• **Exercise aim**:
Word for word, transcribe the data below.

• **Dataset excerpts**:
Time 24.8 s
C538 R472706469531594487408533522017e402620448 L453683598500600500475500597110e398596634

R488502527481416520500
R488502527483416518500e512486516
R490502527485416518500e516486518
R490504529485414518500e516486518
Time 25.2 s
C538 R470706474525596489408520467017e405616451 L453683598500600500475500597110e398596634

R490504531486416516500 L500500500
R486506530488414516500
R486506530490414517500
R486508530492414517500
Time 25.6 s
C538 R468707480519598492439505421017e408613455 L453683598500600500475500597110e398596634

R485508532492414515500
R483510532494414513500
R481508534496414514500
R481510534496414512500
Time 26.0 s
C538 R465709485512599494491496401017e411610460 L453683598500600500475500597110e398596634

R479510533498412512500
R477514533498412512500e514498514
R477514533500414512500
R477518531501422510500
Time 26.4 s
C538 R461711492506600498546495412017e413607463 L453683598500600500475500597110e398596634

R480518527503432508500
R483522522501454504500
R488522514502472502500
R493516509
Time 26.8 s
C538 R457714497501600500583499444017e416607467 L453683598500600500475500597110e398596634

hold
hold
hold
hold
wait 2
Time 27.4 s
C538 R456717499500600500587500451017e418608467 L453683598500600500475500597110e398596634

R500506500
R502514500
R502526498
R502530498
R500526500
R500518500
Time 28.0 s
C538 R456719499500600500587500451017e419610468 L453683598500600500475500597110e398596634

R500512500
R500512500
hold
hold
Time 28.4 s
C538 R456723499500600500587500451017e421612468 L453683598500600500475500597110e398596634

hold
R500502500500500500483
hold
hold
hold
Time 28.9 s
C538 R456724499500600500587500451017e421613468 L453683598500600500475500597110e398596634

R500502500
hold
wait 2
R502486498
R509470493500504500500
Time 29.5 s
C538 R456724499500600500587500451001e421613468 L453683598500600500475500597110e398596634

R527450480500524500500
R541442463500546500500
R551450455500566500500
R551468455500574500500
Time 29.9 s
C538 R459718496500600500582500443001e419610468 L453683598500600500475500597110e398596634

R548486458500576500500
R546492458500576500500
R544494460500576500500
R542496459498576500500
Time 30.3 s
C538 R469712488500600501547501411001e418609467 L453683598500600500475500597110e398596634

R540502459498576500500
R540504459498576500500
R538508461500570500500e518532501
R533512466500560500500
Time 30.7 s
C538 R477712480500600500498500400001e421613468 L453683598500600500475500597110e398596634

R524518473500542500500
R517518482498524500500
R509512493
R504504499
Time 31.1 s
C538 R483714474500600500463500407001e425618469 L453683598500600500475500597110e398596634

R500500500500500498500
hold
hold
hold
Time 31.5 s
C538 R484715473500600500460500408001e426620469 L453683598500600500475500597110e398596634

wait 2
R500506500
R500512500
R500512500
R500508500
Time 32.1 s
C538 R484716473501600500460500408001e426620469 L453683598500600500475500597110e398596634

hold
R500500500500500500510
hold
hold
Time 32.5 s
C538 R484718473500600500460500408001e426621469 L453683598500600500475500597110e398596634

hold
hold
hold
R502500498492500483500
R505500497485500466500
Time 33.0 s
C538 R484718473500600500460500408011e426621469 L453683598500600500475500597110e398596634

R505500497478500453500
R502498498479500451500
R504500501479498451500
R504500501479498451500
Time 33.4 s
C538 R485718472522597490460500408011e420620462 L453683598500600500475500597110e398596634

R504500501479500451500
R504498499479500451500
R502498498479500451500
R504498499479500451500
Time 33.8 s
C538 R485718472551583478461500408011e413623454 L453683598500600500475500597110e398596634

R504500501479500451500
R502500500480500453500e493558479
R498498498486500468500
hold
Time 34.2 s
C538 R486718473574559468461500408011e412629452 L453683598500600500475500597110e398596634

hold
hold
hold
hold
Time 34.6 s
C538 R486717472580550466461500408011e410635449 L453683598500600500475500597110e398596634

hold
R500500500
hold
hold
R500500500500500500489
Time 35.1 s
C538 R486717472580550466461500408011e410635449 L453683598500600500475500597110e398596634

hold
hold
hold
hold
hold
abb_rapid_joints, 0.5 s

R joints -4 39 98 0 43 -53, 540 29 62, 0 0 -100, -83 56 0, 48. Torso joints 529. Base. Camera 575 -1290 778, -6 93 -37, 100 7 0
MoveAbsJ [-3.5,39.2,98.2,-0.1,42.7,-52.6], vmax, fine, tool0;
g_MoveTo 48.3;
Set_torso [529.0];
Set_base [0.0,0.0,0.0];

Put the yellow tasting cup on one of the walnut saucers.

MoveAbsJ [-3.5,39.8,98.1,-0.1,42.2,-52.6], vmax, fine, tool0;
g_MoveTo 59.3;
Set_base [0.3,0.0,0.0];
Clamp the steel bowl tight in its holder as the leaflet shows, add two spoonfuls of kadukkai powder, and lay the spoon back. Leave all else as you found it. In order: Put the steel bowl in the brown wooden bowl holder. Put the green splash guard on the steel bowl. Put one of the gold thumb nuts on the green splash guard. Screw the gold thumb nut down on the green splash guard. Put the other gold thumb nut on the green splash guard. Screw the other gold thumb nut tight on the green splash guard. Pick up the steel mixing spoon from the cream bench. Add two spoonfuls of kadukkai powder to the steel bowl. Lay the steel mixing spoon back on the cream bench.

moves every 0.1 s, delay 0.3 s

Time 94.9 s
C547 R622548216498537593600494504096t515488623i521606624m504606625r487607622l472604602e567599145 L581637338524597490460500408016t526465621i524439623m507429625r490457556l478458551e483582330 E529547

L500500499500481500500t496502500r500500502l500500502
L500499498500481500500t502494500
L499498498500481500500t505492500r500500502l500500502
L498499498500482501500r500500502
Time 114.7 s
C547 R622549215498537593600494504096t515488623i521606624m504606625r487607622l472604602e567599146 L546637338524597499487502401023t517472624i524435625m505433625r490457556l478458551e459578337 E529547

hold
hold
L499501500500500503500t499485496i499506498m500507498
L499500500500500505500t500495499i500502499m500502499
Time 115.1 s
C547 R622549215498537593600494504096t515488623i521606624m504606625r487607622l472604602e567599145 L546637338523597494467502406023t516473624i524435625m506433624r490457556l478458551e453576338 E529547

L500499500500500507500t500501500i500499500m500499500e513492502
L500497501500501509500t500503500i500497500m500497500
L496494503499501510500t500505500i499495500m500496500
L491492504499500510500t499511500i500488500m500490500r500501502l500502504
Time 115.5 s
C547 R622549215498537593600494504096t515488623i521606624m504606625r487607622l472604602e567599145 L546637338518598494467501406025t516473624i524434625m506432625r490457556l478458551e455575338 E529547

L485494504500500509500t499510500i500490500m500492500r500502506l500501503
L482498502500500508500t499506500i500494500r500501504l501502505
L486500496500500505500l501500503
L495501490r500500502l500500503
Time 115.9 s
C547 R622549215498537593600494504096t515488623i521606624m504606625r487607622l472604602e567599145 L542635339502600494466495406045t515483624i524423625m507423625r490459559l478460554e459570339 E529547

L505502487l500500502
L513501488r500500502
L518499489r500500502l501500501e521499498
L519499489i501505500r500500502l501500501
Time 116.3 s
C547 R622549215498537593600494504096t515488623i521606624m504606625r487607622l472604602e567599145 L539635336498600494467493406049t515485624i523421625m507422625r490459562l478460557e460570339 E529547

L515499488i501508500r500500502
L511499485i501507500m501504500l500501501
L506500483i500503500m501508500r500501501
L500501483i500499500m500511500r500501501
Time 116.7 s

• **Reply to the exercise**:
Time 24.8 s
C538 R472706469531594487408533522017e402620448 L453683598500600500475500597110e398596634

R488502527481416520500
R488502527483416518500e512486516
R490502527485416518500e516486518
R490504529485414518500e516486518
Time 25.2 s
C538 R470706474525596489408520467017e405616451 L453683598500600500475500597110e398596634

R490504531486416516500 L500500500
R486506530488414516500
R486506530490414517500
R486508530492414517500
Time 25.6 s
C538 R468707480519598492439505421017e408613455 L453683598500600500475500597110e398596634

R485508532492414515500
R483510532494414513500
R481508534496414514500
R481510534496414512500
Time 26.0 s
C538 R465709485512599494491496401017e411610460 L453683598500600500475500597110e398596634

R479510533498412512500
R477514533498412512500e514498514
R477514533500414512500
R477518531501422510500
Time 26.4 s
C538 R461711492506600498546495412017e413607463 L453683598500600500475500597110e398596634

R480518527503432508500
R483522522501454504500
R488522514502472502500
R493516509
Time 26.8 s
C538 R457714497501600500583499444017e416607467 L453683598500600500475500597110e398596634

hold
hold
hold
hold
wait 2
Time 27.4 s
C538 R456717499500600500587500451017e418608467 L453683598500600500475500597110e398596634

R500506500
R502514500
R502526498
R502530498
R500526500
R500518500
Time 28.0 s
C538 R456719499500600500587500451017e419610468 L453683598500600500475500597110e398596634

R500512500
R500512500
hold
hold
Time 28.4 s
C538 R456723499500600500587500451017e421612468 L453683598500600500475500597110e398596634

hold
R500502500500500500483
hold
hold
hold
Time 28.9 s
C538 R456724499500600500587500451017e421613468 L453683598500600500475500597110e398596634

R500502500
hold
wait 2
R502486498
R509470493500504500500
Time 29.5 s
C538 R456724499500600500587500451001e421613468 L453683598500600500475500597110e398596634

R527450480500524500500
R541442463500546500500
R551450455500566500500
R551468455500574500500
Time 29.9 s
C538 R459718496500600500582500443001e419610468 L453683598500600500475500597110e398596634

R548486458500576500500
R546492458500576500500
R544494460500576500500
R542496459498576500500
Time 30.3 s
C538 R469712488500600501547501411001e418609467 L453683598500600500475500597110e398596634

R540502459498576500500
R540504459498576500500
R538508461500570500500e518532501
R533512466500560500500
Time 30.7 s
C538 R477712480500600500498500400001e421613468 L453683598500600500475500597110e398596634

R524518473500542500500
R517518482498524500500
R509512493
R504504499
Time 31.1 s
C538 R483714474500600500463500407001e425618469 L453683598500600500475500597110e398596634

R500500500500500498500
hold
hold
hold
Time 31.5 s
C538 R484715473500600500460500408001e426620469 L453683598500600500475500597110e398596634

wait 2
R500506500
R500512500
R500512500
R500508500
Time 32.1 s
C538 R484716473501600500460500408001e426620469 L453683598500600500475500597110e398596634

hold
R500500500500500500510
hold
hold
Time 32.5 s
C538 R484718473500600500460500408001e426621469 L453683598500600500475500597110e398596634

hold
hold
hold
R502500498492500483500
R505500497485500466500
Time 33.0 s
C538 R484718473500600500460500408011e426621469 L453683598500600500475500597110e398596634

R505500497478500453500
R502498498479500451500
R504500501479498451500
R504500501479498451500
Time 33.4 s
C538 R485718472522597490460500408011e420620462 L453683598500600500475500597110e398596634

R504500501479500451500
R504498499479500451500
R502498498479500451500
R504498499479500451500
Time 33.8 s
C538 R485718472551583478461500408011e413623454 L453683598500600500475500597110e398596634

R504500501479500451500
R502500500480500453500e493558479
R498498498486500468500
hold
Time 34.2 s
C538 R486718473574559468461500408011e412629452 L453683598500600500475500597110e398596634

hold
hold
hold
hold
Time 34.6 s
C538 R486717472580550466461500408011e410635449 L453683598500600500475500597110e398596634

hold
R500500500
hold
hold
R500500500500500500489
Time 35.1 s
C538 R486717472580550466461500408011e410635449 L453683598500600500475500597110e398596634

hold
hold
hold
hold
hold
abb_rapid_joints, 0.5 s

R joints -4 39 98 0 43 -53, 540 29 62, 0 0 -100, -83 56 0, 48. Torso joints 529. Base. Camera 575 -1290 778, -6 93 -37, 100 7 0
MoveAbsJ [-3.5,39.2,98.2,-0.1,42.7,-52.6], vmax, fine, tool0;
g_MoveTo 48.3;
Set_torso [529.0];
Set_base [0.0,0.0,0.0];

Put the yellow tasting cup on one of the walnut saucers.

MoveAbsJ [-3.5,39.8,98.1,-0.1,42.2,-52.6], vmax, fine, tool0;
g_MoveTo 59.3;
Set_base [0.3,0.0,0.0];
Clamp the steel bowl tight in its holder as the leaflet shows, add two spoonfuls of kadukkai powder, and lay the spoon back. Leave all else as you found it. In order: Put the steel bowl in the brown wooden bowl holder. Put the green splash guard on the steel bowl. Put one of the gold thumb nuts on the green splash guard. Screw the gold thumb nut down on the green splash guard. Put the other gold thumb nut on the green splash guard. Screw the other gold thumb nut tight on the green splash guard. Pick up the steel mixing spoon from the cream bench. Add two spoonfuls of kadukkai powder to the steel bowl. Lay the steel mixing spoon back on the cream bench.

moves every 0.1 s, delay 0.3 s

Time 94.9 s
C547 R622548216498537593600494504096t515488623i521606624m504606625r487607622l472604602e567599145 L581637338524597490460500408016t526465621i524439623m507429625r490457556l478458551e483582330 E529547

L500500499500481500500t496502500r500500502l500500502
L500499498500481500500t502494500
L499498498500481500500t505492500r500500502l500500502
L498499498500482501500r500500502
Time 114.7 s
C547 R622549215498537593600494504096t515488623i521606624m504606625r487607622l472604602e567599146 L546637338524597499487502401023t517472624i524435625m505433625r490457556l478458551e459578337 E529547

hold
hold
L499501500500500503500t499485496i499506498m500507498
L499500500500500505500t500495499i500502499m500502499
Time 115.1 s
C547 R622549215498537593600494504096t515488623i521606624m504606625r487607622l472604602e567599145 L546637338523597494467502406023t516473624i524435625m506433624r490457556l478458551e453576338 E529547

L500499500500500507500t500501500i500499500m500499500e513492502
L500497501500501509500t500503500i500497500m500497500
L496494503499501510500t500505500i499495500m500496500
L491492504499500510500t499511500i500488500m500490500r500501502l500502504
Time 115.5 s
C547 R622549215498537593600494504096t515488623i521606624m504606625r487607622l472604602e567599145 L546637338518598494467501406025t516473624i524434625m506432625r490457556l478458551e455575338 E529547

L485494504500500509500t499510500i500490500m500492500r500502506l500501503
L482498502500500508500t499506500i500494500r500501504l501502505
L486500496500500505500l501500503
L495501490r500500502l500500503
Time 115.9 s
C547 R622549215498537593600494504096t515488623i521606624m504606625r487607622l472604602e567599145 L542635339502600494466495406045t515483624i524423625m507423625r490459559l478460554e459570339 E529547

L505502487l500500502
L513501488r500500502
L518499489r500500502l501500501e521499498
L519499489i501505500r500500502l501500501
Time 116.3 s
C547 R622549215498537593600494504096t515488623i521606624m504606625r487607622l472604602e567599145 L539635336498600494467493406049t515485624i523421625m507422625r490459562l478460557e460570339 E529547

L515499488i501508500r500500502
L511499485i501507500m501504500l500501501
L506500483i500503500m501508500r500501501
L500501483i500499500m500511500r500501501
Time 116.7 s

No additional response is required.